Georgia Republicans passed no-excuse absentee voting in 2005. Now they want to end it.
Georgia lawmakers have introduced more than 20 bills seeking to curtail voting rights this year, including legislation introduced last week that would repeal no-excuse absentee voting for the vast majority of the state’s voters.
The new bill would require voters to be absent from their precinct, have a physical disability or care for someone with one, observe a religious holiday, be unable to go to the polls because of their job, be at least 65 years old, or be covered by military absentee voting protections in order to get an absentee ballot. It also establishes ID requirements for requesting an absentee ballot, further complicating the requirements to receive one.
As Georgia Public Broadcasting (GPB) reports, “some of the most controversial measures now on the table would overturn provisions that Republicans introduced more than 15 years ago — over Democratic objections — and that have guided state elections ever since.” The state’s no-excuse absentee voting that Republicans now want to repeal, for example, was part of the 2005 legislative package which originally allowed vote by mail without excuse or ID.
No-excuse absentee voting can expand access to the ballot for people who may have trouble finding time to vote in person because of their job, their dependents, or health issues. While detractors point to the potential for fraud or coercion with this type of voting, there is little evidence that these claims are true. According to the New York Times, “in states that have long embraced mail-in voting ... those running elections see no evidence of widespread fraud.” In Georgia, an audit by Republican Secretary of State Brad Raffensperger’s office of one major Georgia county found zero cases of fraud among the roughly 15,000 absentee ballots reviewed.
But the debate has become unmoored entirely from the potential costs and benefits of the system to voters and election integrity and largely hinges on a political question: Do you accept that former President Donald Trump fairly lost the 2020 presidential election?
GPB notes that Republican Gov. Brian Kemp and Republican Party chairman David Shafer were originally in favor of no-excuse absentee voting, but now Shafer has rescinded his support. Kemp strongly endorses adding photo ID requirements and is “reserving judgment” on a litany of other measures that would raise the bar for ballot access, according to the Atlanta Journal-Constitution.
Republicans appear to have made this about-face following Trump’s loss and subsequent attempts to overturn the election results; now they’re seizing on it to enact restrictive voting legislation. Morning Consult’s polling shows that only 32 percent of registered Republicans believe the 2020 presidential election was “probably” or “definitely” free and fair. Importantly, a lot of this might be reflecting whether or not respondents are happy with the result of the election. On November 1, only 52 percent of registered Democrats said they believed the election was free and fair — 8 days later, following Biden’s victory, that number jumped nearly 40 points.

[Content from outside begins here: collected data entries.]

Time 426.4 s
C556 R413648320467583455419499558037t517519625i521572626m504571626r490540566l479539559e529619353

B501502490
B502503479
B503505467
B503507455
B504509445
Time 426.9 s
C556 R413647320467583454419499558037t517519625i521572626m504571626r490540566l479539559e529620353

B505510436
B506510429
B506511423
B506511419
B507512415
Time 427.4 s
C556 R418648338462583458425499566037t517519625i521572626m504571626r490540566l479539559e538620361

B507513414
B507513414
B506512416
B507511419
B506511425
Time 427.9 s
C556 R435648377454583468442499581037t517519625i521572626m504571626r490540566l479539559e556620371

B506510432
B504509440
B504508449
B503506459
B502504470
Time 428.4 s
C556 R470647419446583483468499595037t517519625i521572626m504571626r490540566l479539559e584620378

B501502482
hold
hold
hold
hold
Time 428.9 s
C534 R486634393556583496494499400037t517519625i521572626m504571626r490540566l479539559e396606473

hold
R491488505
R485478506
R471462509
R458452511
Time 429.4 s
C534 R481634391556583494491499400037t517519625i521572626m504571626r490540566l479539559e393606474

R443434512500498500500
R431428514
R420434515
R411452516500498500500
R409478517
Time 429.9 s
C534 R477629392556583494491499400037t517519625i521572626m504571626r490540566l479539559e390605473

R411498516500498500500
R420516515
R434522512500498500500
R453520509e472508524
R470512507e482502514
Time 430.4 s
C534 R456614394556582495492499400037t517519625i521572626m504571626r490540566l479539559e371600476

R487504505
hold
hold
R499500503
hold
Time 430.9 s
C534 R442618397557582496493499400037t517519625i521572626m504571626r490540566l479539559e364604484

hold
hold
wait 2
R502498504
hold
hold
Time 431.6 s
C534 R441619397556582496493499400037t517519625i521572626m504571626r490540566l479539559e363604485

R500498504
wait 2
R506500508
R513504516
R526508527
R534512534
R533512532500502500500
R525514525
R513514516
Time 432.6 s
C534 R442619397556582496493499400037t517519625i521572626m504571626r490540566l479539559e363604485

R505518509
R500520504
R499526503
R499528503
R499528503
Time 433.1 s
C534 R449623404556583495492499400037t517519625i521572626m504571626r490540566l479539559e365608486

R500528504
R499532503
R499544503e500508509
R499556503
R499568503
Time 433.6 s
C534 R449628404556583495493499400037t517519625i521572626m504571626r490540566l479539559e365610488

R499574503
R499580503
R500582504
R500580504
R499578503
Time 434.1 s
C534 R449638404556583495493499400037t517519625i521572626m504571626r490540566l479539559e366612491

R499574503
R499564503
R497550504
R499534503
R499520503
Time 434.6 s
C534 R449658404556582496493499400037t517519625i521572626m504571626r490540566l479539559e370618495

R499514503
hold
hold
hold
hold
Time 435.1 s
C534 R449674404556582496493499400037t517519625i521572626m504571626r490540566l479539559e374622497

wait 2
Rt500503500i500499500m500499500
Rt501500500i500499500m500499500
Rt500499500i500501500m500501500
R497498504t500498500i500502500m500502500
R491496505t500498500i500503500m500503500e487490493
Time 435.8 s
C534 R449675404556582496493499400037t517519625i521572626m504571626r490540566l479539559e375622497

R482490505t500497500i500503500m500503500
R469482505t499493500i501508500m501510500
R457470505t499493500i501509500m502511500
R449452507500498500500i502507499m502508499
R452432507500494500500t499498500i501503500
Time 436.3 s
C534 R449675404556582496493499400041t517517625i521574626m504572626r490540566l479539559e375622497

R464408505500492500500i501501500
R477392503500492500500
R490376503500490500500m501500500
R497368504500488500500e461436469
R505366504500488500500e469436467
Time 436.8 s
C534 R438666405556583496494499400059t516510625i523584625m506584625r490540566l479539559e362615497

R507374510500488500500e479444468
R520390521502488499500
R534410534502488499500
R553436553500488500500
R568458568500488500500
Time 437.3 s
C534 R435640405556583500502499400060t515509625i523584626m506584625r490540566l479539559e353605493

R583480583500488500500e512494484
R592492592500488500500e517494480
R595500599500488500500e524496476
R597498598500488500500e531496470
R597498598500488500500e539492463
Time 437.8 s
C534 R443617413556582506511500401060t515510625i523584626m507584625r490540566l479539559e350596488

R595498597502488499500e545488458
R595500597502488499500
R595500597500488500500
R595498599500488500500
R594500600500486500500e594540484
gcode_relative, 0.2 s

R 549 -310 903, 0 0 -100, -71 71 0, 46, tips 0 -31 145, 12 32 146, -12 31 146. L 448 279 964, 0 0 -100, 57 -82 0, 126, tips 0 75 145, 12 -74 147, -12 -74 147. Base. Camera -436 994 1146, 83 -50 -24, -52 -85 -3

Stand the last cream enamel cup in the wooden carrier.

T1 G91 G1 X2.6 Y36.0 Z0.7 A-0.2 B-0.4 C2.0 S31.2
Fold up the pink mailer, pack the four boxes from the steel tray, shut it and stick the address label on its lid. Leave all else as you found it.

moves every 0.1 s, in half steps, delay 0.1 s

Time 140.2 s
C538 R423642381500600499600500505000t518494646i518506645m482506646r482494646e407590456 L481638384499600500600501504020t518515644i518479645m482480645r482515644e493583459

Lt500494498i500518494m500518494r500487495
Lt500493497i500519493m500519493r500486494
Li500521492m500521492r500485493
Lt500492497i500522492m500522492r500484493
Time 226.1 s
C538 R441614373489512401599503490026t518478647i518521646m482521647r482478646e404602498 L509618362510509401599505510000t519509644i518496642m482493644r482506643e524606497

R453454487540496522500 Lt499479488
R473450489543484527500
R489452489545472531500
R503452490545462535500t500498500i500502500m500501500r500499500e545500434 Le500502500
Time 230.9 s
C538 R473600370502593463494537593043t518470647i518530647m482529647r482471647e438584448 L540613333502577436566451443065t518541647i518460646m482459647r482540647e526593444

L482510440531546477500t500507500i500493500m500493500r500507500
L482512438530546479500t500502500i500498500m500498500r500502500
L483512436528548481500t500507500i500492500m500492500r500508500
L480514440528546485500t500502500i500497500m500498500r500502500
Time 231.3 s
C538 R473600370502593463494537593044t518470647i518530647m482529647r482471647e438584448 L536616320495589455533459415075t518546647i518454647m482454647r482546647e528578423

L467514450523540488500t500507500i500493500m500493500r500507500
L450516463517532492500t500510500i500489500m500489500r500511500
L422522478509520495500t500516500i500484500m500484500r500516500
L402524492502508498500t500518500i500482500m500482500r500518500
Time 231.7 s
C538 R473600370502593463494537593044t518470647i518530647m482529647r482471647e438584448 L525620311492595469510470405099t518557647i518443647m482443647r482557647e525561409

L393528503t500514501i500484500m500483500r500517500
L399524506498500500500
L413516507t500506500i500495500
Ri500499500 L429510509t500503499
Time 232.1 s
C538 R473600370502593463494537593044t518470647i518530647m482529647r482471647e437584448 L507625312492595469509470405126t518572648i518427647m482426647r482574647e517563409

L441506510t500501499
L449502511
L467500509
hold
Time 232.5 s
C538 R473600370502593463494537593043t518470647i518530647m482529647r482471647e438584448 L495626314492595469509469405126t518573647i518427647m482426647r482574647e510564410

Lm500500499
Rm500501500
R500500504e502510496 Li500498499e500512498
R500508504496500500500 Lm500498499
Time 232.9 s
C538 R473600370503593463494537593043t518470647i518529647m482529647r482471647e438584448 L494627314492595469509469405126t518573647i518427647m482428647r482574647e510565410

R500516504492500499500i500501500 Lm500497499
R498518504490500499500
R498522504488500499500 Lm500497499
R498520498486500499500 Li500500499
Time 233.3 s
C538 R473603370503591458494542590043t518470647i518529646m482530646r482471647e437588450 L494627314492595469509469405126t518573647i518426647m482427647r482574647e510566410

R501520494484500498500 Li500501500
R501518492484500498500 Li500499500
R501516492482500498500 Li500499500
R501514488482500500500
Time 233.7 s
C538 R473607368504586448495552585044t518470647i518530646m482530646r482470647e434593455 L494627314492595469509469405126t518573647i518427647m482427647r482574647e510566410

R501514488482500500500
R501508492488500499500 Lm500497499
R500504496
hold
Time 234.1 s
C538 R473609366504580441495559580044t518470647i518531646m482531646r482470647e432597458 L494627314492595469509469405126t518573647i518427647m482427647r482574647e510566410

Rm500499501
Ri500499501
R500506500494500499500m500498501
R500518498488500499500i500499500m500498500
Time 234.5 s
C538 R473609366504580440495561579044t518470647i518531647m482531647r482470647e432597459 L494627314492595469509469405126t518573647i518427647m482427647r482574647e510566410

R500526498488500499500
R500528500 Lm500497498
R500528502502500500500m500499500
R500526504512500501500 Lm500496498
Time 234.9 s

Georgia isn’t alone in seeking to make changes to its electoral system — according to the Brennan Center, “253 bills with provisions that restrict voting access” have been proposed in 43 states. On the flip side, House Democrats have passed House Resolution 1, a massive democracy reform bill that, among other things, expands voting rights. One of its key voting provisions, as Vox’s Ella Nilsen reports, would prohibit “states from restricting a person’s ability to vote by mail.”
But the bill appears dead on arrival in a divided Senate where at least 10 Republicans would need to support it to overcome an inevitable filibuster. Otherwise, political observers expect many of Georgia’s voting restrictions to pass into law, evidence that what Democrats call Trump’s “big lie” will affect elections far into the future.